I realize that today Amir is planning to do something about our future.
“You’ll travel for the rest of your life. You should thank God that I am providing this opportunity for you, the possibility of traveling, experiencing life, seeing the world, living.”
Amir comes closer and, as if he wants to say something private, he becomes more quiet and intimate.
“I say this for your own sake. Maybe when you are there, you won’t even love me anymore. You may want to go your own way.” Snapping his fingers, “You’ll start a different life.”
When the future is in Amir’s hand, it can take any shape.
“What keeps you here? What attachment? Shahla?”
Amir knows that although my last name and Shahla’s are the same and that Father and Maman are our parents, we have nothing in common.

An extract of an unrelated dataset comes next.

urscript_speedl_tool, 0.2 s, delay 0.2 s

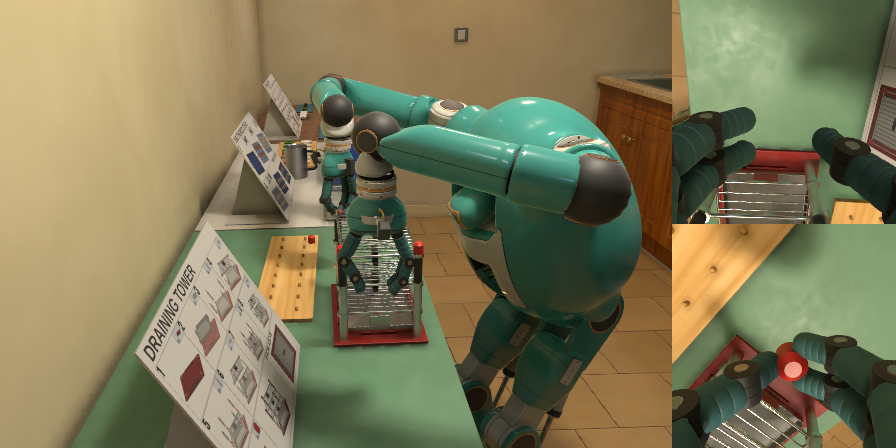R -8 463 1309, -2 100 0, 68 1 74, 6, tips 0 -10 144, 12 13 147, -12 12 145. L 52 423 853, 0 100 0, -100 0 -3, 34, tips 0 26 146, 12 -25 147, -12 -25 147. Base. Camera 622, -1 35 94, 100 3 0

Shahla is fat with a very beautiful nose. Her eyes are like hazelnuts, round and dark, and her double chin is the first thing you see. Everybody says Shahla takes after Maman. I am bony and I have inherited Father’s nose, which is always the topic of conversation. “Wouldn’t it be better to have plastic surgery?” I’ll do it if I have the money one day. But before that day, I have to do a thousand other things with the money.
Shahla is the master of giving advice. “Before your surgery you should buy a few dresses for yourself and get rid of your clothes. They look like they’re from the ancient Sassanian dynasty.”
Amir says, “It’s this kind of behavior that makes me call you a polar bear. You are afraid of change. You are afraid of moving. You like to stay put. You think the world remains the way you want. Anyhow, is this any good? Answer me. Is it what you want? You’re so withdrawn into your own life that you have forgotten there is another way to live. This is not life you’re living.”